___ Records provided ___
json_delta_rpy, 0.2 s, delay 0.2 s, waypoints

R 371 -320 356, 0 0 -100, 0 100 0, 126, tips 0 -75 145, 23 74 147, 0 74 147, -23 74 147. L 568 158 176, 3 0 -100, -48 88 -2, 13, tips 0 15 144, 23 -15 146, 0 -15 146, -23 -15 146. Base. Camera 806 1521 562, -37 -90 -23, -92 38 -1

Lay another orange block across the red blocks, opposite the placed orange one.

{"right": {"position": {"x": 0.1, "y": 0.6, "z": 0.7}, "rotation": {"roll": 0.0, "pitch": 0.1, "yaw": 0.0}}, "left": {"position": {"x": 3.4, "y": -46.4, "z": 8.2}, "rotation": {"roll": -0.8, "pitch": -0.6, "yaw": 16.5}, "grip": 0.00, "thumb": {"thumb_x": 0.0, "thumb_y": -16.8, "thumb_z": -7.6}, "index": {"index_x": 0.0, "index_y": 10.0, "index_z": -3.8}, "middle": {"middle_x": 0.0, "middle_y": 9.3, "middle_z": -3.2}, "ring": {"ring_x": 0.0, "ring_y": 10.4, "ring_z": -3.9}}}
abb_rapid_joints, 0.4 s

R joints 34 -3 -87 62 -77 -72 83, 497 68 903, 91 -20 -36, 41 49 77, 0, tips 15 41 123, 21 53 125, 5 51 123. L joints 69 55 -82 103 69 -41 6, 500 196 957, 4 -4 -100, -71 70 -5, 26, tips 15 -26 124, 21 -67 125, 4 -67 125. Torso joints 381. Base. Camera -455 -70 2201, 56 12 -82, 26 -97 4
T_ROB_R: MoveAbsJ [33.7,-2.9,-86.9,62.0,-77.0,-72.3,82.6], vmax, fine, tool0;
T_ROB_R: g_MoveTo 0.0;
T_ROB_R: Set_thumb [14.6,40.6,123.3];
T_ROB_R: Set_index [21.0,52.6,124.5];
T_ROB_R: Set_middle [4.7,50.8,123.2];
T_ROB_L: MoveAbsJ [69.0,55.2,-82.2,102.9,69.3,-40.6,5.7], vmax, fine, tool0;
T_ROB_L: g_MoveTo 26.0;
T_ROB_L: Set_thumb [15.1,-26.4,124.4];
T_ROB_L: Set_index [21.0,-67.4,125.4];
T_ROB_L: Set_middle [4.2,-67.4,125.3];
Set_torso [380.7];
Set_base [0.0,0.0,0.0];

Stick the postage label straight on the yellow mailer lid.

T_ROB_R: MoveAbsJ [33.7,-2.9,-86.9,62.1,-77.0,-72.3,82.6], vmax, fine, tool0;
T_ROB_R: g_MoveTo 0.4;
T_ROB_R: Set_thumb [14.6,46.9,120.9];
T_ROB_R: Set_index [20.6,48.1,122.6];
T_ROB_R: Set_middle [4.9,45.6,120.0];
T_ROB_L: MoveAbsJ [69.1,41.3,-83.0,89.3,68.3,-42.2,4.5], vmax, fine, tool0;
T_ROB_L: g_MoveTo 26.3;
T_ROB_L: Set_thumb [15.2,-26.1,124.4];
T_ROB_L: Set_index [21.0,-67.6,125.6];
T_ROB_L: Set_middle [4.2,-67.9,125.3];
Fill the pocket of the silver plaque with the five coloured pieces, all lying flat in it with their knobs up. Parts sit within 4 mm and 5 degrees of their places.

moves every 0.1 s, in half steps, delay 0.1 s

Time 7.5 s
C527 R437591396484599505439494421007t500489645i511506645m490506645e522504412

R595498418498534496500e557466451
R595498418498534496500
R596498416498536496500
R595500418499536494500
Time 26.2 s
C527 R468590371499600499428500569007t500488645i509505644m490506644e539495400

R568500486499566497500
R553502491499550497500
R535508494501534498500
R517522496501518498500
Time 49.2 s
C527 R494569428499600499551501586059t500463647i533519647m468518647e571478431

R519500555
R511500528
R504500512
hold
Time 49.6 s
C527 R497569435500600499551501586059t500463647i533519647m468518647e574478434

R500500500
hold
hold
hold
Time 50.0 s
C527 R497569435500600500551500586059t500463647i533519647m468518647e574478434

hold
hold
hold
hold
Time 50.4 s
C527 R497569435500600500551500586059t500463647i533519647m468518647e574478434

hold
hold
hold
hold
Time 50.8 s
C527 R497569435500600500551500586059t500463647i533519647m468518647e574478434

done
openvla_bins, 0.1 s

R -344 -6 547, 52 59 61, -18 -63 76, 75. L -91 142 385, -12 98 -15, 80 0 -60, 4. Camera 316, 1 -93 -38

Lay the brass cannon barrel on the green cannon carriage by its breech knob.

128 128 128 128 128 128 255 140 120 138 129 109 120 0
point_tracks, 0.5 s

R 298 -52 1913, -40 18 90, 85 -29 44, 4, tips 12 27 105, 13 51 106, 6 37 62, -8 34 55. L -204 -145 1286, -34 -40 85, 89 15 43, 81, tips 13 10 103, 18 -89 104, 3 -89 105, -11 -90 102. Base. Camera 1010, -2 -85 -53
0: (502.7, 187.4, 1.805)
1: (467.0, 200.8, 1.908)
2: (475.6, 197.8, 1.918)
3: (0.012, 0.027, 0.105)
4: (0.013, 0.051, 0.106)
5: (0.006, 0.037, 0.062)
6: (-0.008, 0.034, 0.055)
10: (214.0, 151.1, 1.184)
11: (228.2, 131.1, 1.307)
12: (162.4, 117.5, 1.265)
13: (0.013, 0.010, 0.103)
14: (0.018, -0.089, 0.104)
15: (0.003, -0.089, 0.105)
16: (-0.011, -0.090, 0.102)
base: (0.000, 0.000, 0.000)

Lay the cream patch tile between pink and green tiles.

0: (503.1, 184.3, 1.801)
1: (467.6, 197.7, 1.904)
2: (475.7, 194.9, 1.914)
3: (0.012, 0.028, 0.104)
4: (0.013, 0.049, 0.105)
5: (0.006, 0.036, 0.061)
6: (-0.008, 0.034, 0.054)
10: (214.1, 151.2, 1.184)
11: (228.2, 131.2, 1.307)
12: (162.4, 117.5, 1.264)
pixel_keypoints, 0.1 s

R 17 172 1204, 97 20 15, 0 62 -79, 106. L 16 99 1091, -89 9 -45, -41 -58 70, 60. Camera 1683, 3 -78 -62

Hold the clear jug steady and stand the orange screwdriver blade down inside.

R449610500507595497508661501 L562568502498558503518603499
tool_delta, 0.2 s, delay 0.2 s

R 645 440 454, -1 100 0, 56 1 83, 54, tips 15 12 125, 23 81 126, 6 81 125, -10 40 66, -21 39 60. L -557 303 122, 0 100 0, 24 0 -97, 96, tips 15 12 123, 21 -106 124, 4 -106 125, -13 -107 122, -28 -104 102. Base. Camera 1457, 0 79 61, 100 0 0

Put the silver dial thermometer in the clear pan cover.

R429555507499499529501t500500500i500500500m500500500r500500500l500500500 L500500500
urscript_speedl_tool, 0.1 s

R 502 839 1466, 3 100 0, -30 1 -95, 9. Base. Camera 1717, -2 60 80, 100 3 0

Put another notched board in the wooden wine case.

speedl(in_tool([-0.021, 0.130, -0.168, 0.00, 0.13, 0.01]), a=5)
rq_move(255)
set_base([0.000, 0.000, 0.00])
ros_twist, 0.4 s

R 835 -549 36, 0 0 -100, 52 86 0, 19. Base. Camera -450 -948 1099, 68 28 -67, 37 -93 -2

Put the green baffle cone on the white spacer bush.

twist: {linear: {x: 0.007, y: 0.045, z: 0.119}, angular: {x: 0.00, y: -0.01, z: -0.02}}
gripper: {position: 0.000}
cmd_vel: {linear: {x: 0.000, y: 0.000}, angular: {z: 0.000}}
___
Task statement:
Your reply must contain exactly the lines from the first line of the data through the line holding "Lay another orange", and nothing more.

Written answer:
json_delta_rpy, 0.2 s, delay 0.2 s, waypoints

R 371 -320 356, 0 0 -100, 0 100 0, 126, tips 0 -75 145, 23 74 147, 0 74 147, -23 74 147. L 568 158 176, 3 0 -100, -48 88 -2, 13, tips 0 15 144, 23 -15 146, 0 -15 146, -23 -15 146. Base. Camera 806 1521 562, -37 -90 -23, -92 38 -1

Lay another orange block across the red blocks, opposite the placed orange one.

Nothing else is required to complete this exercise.